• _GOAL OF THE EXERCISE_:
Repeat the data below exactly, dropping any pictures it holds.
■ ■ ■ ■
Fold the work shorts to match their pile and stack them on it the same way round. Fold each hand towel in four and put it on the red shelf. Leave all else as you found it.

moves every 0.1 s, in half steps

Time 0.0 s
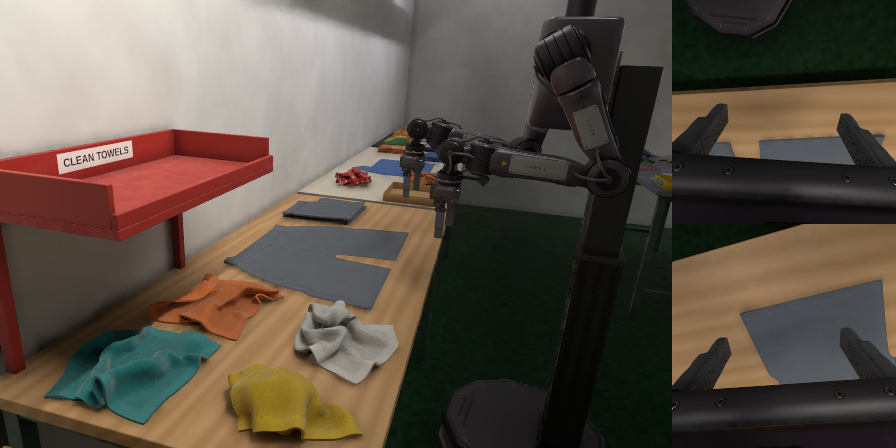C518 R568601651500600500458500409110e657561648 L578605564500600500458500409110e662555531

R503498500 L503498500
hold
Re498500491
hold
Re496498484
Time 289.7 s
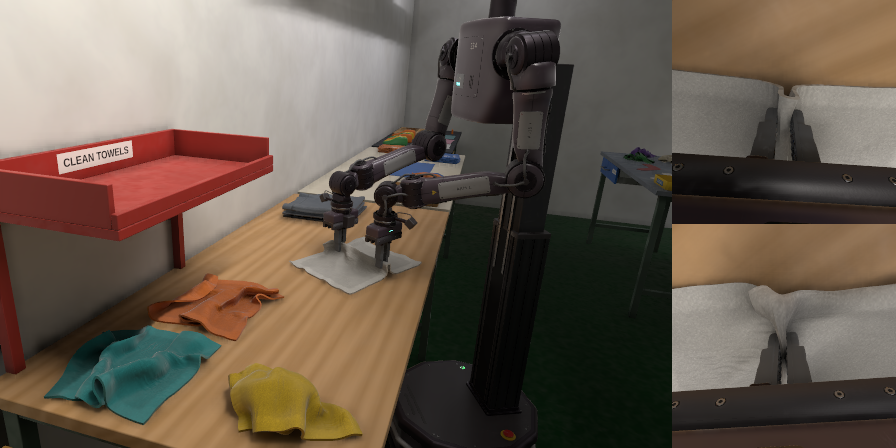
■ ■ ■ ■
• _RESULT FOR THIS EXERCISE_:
Fold the work shorts to match their pile and stack them on it the same way round. Fold each hand towel in four and put it on the red shelf. Leave all else as you found it.

moves every 0.1 s, in half steps

Time 0.0 s
C518 R568601651500600500458500409110e657561648 L578605564500600500458500409110e662555531

R503498500 L503498500
hold
Re498500491
hold
Re496498484
Time 289.7 s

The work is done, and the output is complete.